The Classic team has done a lot of great things, especially moving from 4 to 6 content release cycles. 1.12 AV works, it is just slightly inferior. So I’m not going to pretend that the world is ending. Anticipation for Classic is my life right now.
The annoying part is that as a developer I can picture why they would go with 1.12 AV: it’s part of the 1.12 package, it’s source-controlled to work properly with everything else, and tampering with that would introduce possible bugs or unknown variables. In other words, Blizzard’s AAA studio development procedures have become an inherent barrier towards creating the best version of AV.
I can easily picture the old vanilla team ecstatic to tackle such a project.
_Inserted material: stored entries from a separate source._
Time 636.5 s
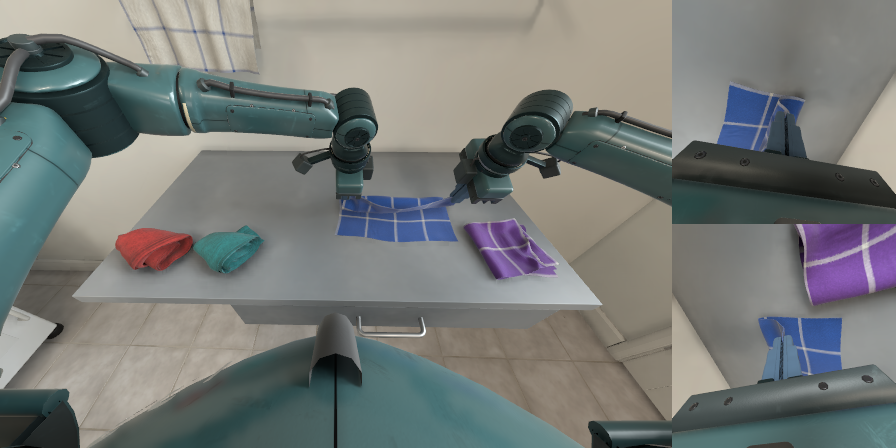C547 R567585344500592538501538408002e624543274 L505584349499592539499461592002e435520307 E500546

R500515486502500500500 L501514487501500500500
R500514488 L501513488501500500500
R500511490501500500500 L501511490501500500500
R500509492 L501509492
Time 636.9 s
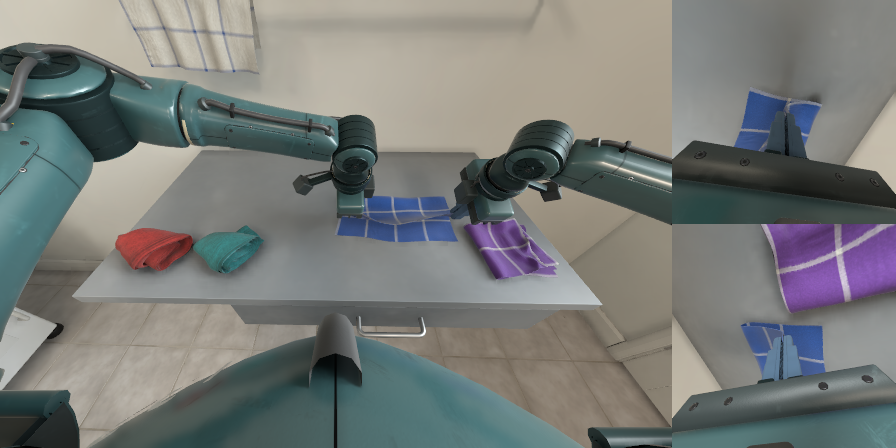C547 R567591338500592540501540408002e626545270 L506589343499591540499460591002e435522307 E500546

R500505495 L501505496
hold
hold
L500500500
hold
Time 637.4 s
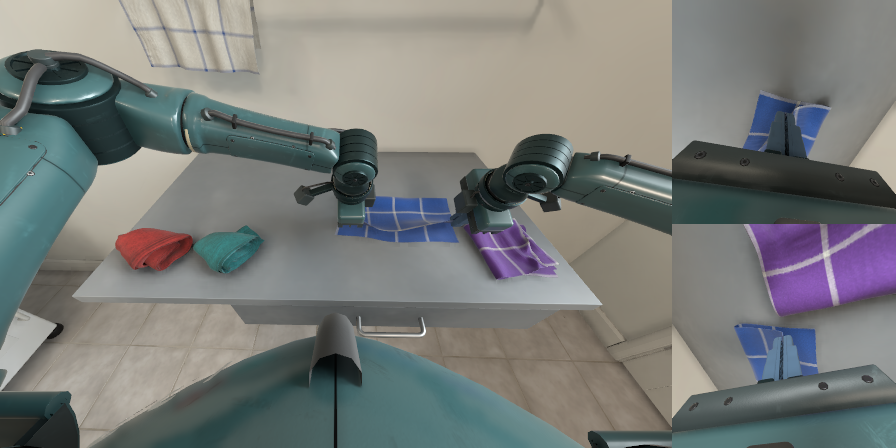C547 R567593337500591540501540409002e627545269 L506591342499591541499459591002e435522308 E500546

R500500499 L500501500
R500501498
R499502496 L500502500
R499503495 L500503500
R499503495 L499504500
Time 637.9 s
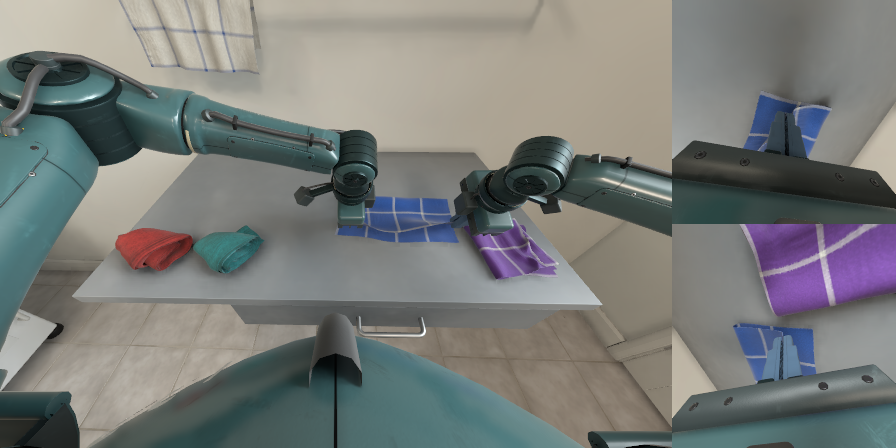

It’s like creating a custom WC3 map. It sounds like a lot of fun. Private server developers tackled this project for free, and ironed out the resulting bugs. What’s the big deal?
Even if the Classic team is trying to meet the project release schedule, which we greatly appreciate, wouldn’t it be possible to experiment with a 1.5-1.8-1.12 AV hybrid in between content release patches assuming that AV would launch with the Phase 2 - Dire Maul in the first place?
Since when do unknown variables or the simple possibility of bugs stop developers from creating a fun map? Now, extend this logic towards the “need” for sharding, loot trading, right-click reporting – many of the biggest issues vanilla enthusiasts have relate to Blizzard’s quality control procedures and sanitization of the final product.
Why does everything have to be risk-free and controlled? Why do all classes in retail have to be streamlined to be the same, the loot system streamlined as personal loot to avoid unknown variables, gear stats streamlined to an equalized item level system with variable primary stats depending on spec, and so forth??